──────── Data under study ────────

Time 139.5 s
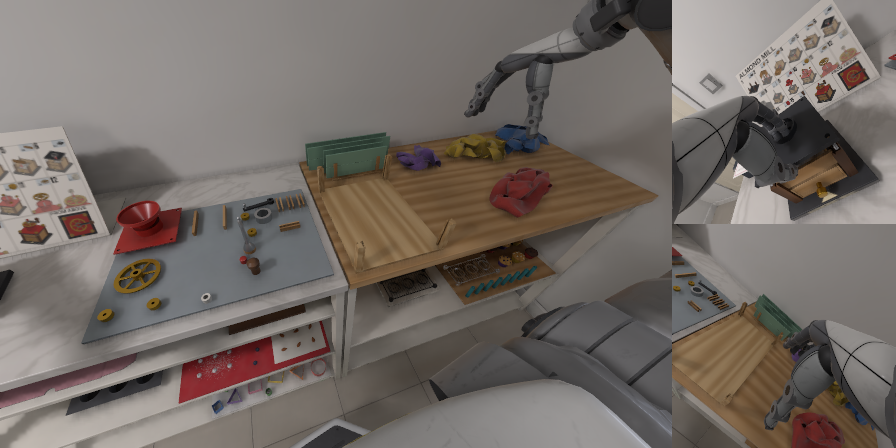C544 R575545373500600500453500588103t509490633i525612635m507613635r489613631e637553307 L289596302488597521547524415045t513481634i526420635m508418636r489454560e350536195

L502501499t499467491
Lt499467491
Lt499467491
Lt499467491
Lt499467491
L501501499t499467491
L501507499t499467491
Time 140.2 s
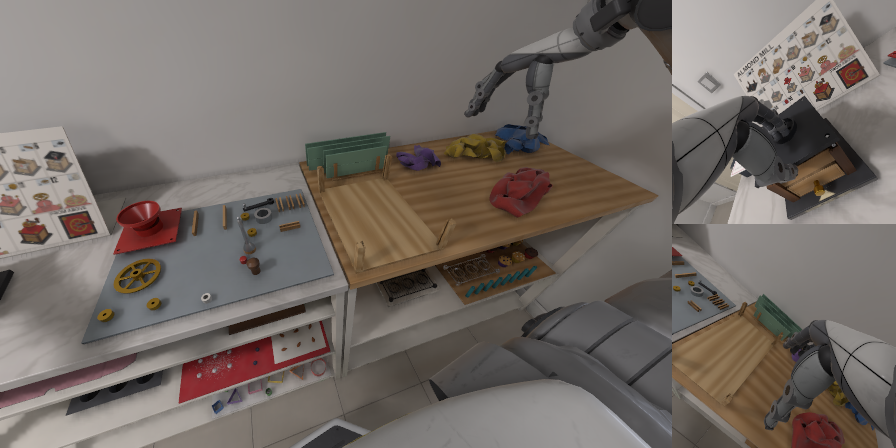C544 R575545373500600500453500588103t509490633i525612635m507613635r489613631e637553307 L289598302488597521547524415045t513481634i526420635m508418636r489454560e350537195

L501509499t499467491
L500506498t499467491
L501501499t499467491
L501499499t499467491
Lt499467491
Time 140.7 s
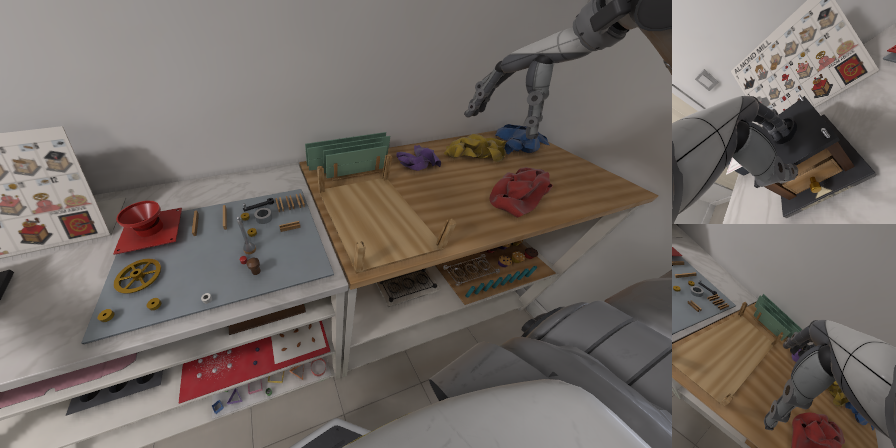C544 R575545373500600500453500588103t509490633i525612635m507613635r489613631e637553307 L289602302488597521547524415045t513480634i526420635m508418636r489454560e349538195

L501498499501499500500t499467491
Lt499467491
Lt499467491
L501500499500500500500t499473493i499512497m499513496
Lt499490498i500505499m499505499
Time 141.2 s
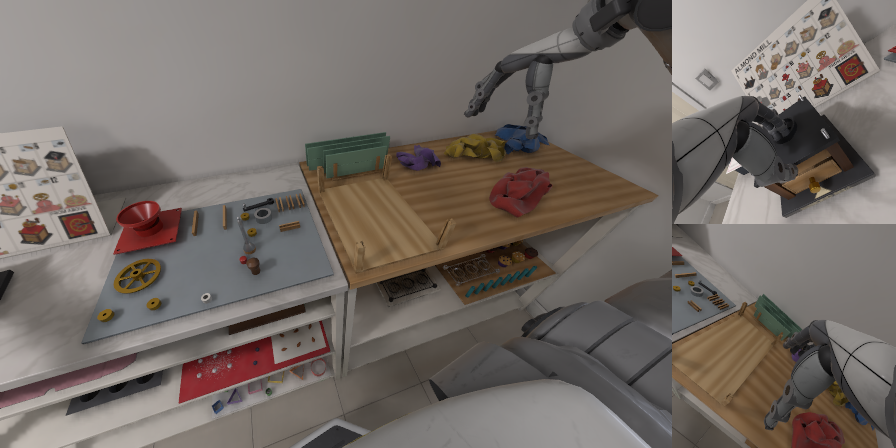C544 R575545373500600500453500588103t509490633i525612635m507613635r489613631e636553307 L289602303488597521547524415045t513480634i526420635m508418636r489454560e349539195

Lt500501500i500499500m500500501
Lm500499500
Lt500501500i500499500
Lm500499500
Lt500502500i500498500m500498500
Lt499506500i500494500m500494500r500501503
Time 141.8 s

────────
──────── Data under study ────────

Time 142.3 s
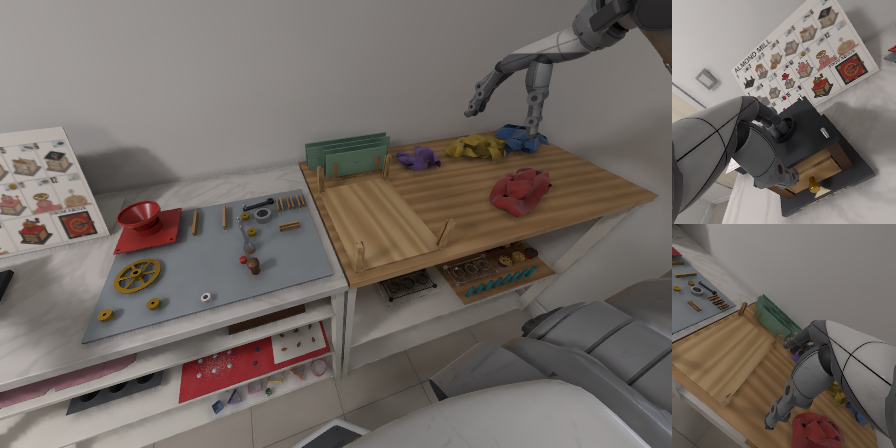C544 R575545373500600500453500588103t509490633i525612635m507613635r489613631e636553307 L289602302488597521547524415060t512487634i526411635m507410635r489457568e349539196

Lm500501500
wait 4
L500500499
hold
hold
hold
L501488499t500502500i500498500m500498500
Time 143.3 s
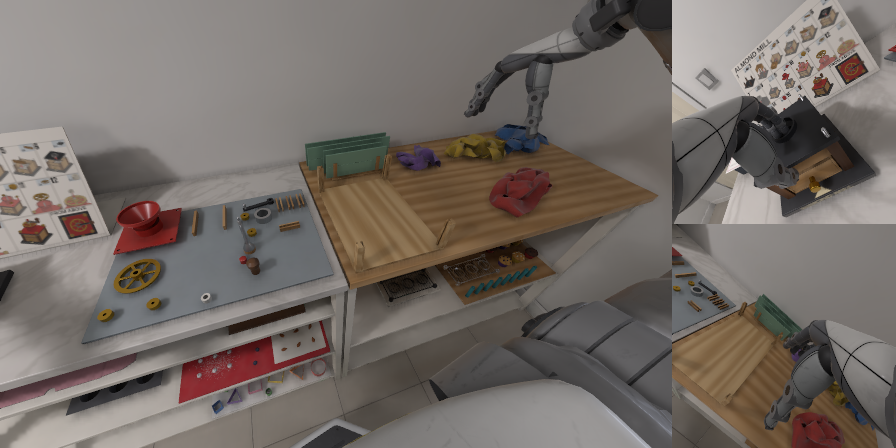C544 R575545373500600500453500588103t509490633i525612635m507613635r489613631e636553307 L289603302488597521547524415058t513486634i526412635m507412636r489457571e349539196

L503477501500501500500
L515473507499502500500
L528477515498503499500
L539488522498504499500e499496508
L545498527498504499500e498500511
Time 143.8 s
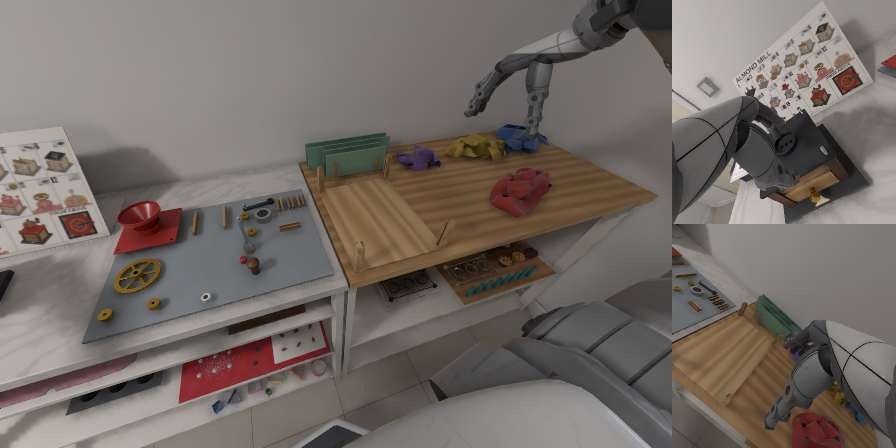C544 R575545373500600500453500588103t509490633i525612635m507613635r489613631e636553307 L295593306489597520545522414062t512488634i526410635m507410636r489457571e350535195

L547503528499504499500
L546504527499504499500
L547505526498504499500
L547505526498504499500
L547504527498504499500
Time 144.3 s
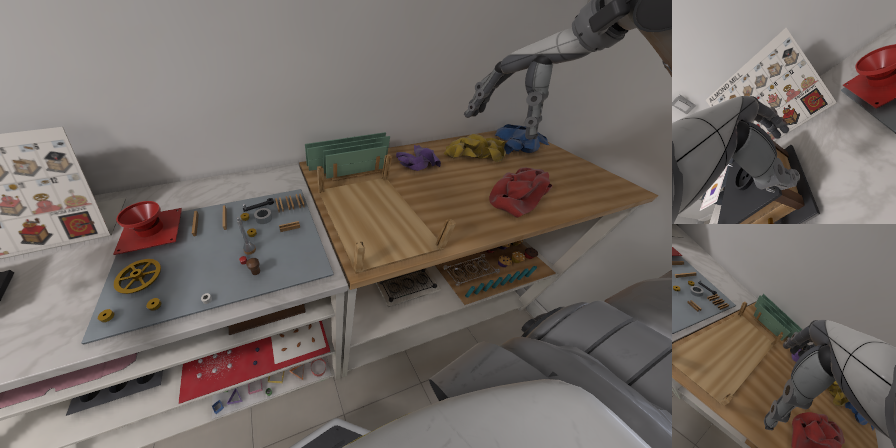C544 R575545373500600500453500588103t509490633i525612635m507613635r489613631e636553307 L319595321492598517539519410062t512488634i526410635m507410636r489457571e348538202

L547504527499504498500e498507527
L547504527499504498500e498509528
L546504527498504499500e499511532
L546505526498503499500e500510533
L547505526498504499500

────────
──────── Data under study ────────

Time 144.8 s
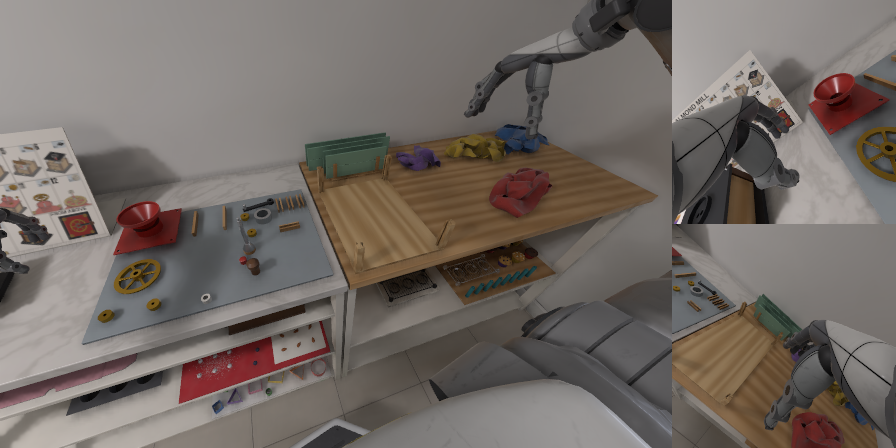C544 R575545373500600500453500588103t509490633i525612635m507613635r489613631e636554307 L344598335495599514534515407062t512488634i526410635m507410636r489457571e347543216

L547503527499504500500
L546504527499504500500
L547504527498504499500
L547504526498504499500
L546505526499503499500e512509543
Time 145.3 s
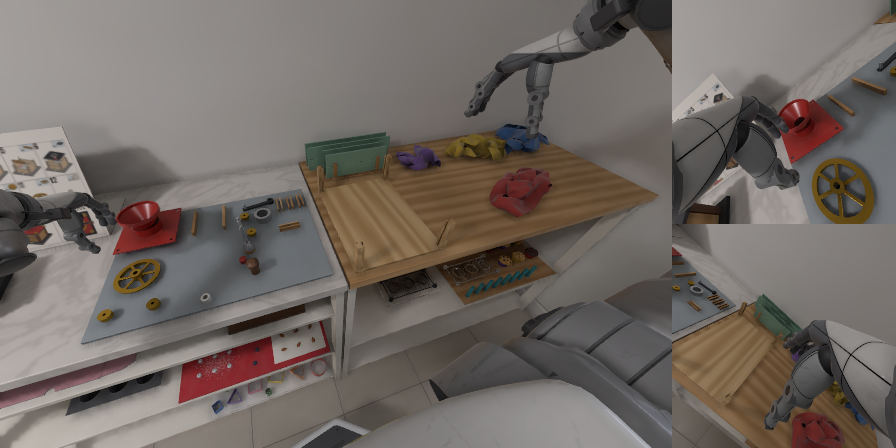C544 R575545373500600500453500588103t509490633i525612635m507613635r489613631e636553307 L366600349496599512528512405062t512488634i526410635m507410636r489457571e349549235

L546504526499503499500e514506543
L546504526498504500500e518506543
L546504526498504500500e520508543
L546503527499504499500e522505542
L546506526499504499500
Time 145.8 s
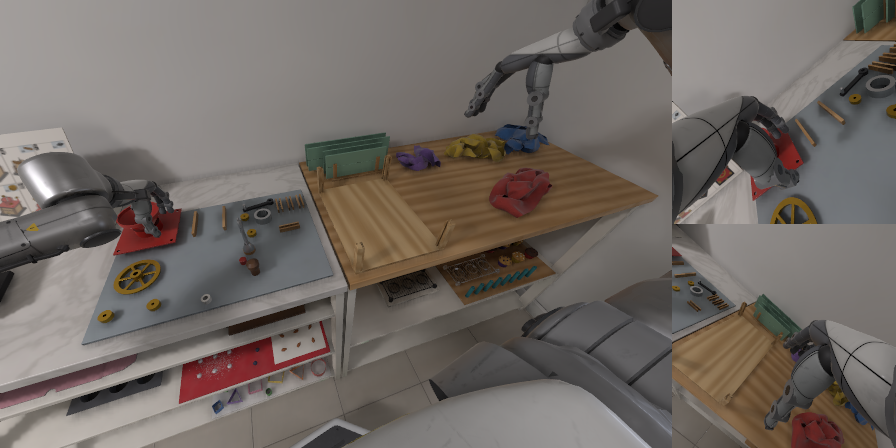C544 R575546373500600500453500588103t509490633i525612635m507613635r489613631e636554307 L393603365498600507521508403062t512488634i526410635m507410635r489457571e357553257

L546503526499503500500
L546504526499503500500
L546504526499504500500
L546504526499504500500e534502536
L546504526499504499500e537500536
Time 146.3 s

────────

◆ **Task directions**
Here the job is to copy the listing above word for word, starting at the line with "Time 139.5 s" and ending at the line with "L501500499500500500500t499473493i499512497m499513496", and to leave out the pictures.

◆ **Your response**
Time 139.5 s
C544 R575545373500600500453500588103t509490633i525612635m507613635r489613631e637553307 L289596302488597521547524415045t513481634i526420635m508418636r489454560e350536195

L502501499t499467491
Lt499467491
Lt499467491
Lt499467491
Lt499467491
L501501499t499467491
L501507499t499467491
Time 140.2 s
C544 R575545373500600500453500588103t509490633i525612635m507613635r489613631e637553307 L289598302488597521547524415045t513481634i526420635m508418636r489454560e350537195

L501509499t499467491
L500506498t499467491
L501501499t499467491
L501499499t499467491
Lt499467491
Time 140.7 s
C544 R575545373500600500453500588103t509490633i525612635m507613635r489613631e637553307 L289602302488597521547524415045t513480634i526420635m508418636r489454560e349538195

L501498499501499500500t499467491
Lt499467491
Lt499467491
L501500499500500500500t499473493i499512497m499513496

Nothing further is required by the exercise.